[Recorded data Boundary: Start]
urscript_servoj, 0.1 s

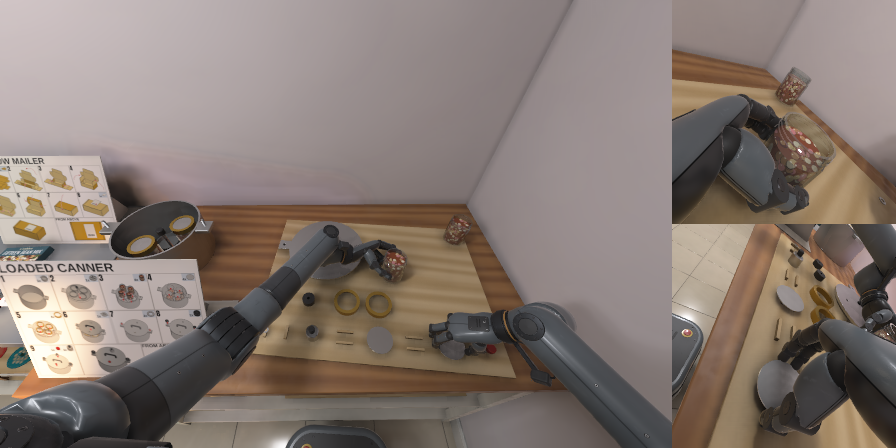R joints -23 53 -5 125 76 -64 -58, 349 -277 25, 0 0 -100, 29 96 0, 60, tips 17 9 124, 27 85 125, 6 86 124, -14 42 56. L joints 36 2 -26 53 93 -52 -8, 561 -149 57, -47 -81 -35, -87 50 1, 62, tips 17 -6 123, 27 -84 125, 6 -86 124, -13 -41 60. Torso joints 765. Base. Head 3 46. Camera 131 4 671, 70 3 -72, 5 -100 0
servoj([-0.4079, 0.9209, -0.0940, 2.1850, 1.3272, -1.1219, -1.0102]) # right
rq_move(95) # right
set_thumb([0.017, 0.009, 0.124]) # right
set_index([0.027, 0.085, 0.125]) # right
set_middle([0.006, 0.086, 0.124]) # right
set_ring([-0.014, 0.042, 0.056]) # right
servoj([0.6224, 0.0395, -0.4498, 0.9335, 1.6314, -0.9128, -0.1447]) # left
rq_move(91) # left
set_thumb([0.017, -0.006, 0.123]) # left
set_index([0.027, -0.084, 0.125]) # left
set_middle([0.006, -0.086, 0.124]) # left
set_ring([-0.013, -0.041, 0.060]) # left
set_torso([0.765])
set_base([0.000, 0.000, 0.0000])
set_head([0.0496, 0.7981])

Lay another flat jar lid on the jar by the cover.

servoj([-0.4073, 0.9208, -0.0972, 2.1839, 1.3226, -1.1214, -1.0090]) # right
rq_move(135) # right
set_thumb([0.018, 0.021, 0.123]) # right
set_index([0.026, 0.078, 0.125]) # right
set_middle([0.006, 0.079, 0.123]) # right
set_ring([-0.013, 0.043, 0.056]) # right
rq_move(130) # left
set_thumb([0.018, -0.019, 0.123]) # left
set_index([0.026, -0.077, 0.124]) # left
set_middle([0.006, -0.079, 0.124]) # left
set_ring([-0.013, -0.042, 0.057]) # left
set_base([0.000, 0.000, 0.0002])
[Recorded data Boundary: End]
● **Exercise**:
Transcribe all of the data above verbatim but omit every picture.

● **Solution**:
urscript_servoj, 0.1 s

R joints -23 53 -5 125 76 -64 -58, 349 -277 25, 0 0 -100, 29 96 0, 60, tips 17 9 124, 27 85 125, 6 86 124, -14 42 56. L joints 36 2 -26 53 93 -52 -8, 561 -149 57, -47 -81 -35, -87 50 1, 62, tips 17 -6 123, 27 -84 125, 6 -86 124, -13 -41 60. Torso joints 765. Base. Head 3 46. Camera 131 4 671, 70 3 -72, 5 -100 0
servoj([-0.4079, 0.9209, -0.0940, 2.1850, 1.3272, -1.1219, -1.0102]) # right
rq_move(95) # right
set_thumb([0.017, 0.009, 0.124]) # right
set_index([0.027, 0.085, 0.125]) # right
set_middle([0.006, 0.086, 0.124]) # right
set_ring([-0.014, 0.042, 0.056]) # right
servoj([0.6224, 0.0395, -0.4498, 0.9335, 1.6314, -0.9128, -0.1447]) # left
rq_move(91) # left
set_thumb([0.017, -0.006, 0.123]) # left
set_index([0.027, -0.084, 0.125]) # left
set_middle([0.006, -0.086, 0.124]) # left
set_ring([-0.013, -0.041, 0.060]) # left
set_torso([0.765])
set_base([0.000, 0.000, 0.0000])
set_head([0.0496, 0.7981])

Lay another flat jar lid on the jar by the cover.

servoj([-0.4073, 0.9208, -0.0972, 2.1839, 1.3226, -1.1214, -1.0090]) # right
rq_move(135) # right
set_thumb([0.018, 0.021, 0.123]) # right
set_index([0.026, 0.078, 0.125]) # right
set_middle([0.006, 0.079, 0.123]) # right
set_ring([-0.013, 0.043, 0.056]) # right
rq_move(130) # left
set_thumb([0.018, -0.019, 0.123]) # left
set_index([0.026, -0.077, 0.124]) # left
set_middle([0.006, -0.079, 0.124]) # left
set_ring([-0.013, -0.042, 0.057]) # left
set_base([0.000, 0.000, 0.0002])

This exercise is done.